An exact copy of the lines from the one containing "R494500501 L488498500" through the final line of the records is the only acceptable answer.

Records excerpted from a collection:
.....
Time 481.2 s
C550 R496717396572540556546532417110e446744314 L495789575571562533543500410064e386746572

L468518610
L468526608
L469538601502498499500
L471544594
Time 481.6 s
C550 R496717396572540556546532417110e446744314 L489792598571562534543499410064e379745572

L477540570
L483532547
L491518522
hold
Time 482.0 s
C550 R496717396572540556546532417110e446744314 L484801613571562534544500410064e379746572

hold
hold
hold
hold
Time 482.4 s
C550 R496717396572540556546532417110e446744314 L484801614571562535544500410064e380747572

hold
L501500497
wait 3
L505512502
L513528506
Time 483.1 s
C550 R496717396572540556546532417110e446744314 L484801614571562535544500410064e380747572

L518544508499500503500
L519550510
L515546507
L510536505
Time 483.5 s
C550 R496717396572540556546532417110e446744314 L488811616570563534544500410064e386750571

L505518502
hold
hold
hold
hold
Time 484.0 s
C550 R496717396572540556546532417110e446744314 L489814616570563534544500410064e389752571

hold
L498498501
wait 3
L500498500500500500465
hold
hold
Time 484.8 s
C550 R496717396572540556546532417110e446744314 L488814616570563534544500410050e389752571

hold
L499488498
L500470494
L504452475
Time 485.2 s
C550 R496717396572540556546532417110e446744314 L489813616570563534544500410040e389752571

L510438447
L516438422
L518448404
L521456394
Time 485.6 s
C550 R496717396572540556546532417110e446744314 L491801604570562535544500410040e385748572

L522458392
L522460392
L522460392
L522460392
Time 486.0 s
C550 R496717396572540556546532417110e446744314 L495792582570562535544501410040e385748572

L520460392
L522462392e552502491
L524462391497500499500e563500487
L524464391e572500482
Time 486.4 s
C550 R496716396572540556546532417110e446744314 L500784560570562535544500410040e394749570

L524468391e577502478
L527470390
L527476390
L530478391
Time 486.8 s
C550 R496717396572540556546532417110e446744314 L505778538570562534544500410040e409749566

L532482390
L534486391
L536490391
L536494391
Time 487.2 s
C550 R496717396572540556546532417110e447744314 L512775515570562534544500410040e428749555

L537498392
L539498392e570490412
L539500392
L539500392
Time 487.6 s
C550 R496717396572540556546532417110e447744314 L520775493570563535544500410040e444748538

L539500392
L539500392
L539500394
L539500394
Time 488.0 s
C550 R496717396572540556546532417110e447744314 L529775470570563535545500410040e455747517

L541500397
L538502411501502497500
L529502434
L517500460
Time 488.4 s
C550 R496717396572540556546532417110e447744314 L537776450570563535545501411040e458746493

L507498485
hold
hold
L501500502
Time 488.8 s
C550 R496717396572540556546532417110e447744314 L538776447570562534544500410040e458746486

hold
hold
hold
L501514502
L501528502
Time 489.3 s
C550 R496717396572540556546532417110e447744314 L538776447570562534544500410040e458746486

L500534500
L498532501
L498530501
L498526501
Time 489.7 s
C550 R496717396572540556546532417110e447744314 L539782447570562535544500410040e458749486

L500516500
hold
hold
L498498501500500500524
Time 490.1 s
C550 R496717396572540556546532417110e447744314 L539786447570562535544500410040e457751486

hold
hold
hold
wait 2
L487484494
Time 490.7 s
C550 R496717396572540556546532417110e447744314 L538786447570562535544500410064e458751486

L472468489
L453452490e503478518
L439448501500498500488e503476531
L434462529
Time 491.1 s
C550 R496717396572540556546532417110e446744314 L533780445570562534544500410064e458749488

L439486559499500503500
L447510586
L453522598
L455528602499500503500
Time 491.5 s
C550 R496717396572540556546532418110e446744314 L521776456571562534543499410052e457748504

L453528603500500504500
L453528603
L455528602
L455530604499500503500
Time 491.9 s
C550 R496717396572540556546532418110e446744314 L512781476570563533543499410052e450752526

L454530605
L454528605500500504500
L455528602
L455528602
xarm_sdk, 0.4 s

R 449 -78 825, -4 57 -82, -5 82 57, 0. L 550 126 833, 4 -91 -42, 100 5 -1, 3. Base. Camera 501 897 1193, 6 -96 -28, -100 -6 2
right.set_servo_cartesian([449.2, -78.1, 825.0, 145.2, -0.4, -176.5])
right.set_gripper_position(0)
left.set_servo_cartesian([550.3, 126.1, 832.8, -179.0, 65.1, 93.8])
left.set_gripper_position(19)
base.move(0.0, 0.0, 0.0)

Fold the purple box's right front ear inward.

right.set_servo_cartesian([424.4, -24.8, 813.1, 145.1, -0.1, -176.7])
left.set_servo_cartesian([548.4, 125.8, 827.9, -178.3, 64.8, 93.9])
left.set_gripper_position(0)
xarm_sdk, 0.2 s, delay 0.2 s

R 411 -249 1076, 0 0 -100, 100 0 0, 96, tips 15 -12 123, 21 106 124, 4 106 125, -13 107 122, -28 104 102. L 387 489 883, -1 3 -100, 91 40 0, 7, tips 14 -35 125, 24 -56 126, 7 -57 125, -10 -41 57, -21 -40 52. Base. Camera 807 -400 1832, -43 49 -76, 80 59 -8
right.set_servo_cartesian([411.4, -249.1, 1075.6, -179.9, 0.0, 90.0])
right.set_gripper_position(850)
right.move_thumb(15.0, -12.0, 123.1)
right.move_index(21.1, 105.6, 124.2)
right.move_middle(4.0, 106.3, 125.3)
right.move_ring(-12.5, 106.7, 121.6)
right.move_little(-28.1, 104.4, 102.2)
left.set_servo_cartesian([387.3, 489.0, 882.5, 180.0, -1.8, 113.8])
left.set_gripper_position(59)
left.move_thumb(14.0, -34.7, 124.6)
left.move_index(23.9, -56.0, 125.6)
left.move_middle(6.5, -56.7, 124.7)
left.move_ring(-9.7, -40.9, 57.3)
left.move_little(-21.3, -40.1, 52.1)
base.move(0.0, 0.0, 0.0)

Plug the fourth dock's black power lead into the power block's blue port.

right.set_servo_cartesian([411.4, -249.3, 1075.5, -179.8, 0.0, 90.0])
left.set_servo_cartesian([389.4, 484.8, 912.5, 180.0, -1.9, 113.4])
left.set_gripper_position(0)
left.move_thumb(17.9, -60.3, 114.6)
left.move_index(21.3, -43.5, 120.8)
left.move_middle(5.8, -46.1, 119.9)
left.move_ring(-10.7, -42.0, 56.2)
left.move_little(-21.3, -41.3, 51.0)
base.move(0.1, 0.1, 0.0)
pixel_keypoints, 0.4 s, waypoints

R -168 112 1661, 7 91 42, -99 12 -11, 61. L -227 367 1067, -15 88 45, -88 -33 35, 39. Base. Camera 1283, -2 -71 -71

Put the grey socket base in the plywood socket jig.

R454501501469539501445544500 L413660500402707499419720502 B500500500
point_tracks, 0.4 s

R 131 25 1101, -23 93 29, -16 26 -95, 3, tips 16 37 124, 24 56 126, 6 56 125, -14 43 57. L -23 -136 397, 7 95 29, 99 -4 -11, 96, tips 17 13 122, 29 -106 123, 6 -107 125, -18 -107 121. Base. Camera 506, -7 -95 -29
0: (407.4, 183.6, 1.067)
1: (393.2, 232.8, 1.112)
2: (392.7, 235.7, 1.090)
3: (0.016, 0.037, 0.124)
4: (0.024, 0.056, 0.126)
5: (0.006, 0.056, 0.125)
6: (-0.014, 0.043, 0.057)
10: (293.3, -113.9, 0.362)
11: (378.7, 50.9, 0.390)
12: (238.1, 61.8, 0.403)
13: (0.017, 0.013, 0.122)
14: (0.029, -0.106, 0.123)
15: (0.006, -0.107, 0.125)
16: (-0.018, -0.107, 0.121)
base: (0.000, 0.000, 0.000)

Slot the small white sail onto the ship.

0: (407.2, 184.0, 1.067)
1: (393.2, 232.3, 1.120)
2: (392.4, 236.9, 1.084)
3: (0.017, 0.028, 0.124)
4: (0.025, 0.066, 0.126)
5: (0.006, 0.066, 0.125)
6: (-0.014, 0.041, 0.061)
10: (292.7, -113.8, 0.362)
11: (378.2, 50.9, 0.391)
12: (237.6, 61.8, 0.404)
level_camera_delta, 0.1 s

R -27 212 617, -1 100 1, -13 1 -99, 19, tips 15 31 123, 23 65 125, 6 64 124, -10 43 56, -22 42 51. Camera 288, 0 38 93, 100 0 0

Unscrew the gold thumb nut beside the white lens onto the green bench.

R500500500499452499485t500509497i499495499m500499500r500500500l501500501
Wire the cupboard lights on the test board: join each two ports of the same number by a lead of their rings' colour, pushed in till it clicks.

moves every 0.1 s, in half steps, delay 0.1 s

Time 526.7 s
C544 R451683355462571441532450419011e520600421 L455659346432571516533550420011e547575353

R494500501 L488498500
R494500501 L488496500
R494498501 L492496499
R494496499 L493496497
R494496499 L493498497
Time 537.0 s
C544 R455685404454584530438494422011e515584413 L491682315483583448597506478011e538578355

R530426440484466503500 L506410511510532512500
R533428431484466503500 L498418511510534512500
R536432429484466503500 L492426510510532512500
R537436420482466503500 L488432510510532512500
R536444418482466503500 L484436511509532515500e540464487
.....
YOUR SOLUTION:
R494500501 L488498500
R494500501 L488496500
R494498501 L492496499
R494496499 L493496497
R494496499 L493498497
Time 537.0 s
C544 R455685404454584530438494422011e515584413 L491682315483583448597506478011e538578355

R530426440484466503500 L506410511510532512500
R533428431484466503500 L498418511510534512500
R536432429484466503500 L492426510510532512500
R537436420482466503500 L488432510510532512500
R536444418482466503500 L484436511509532515500e540464487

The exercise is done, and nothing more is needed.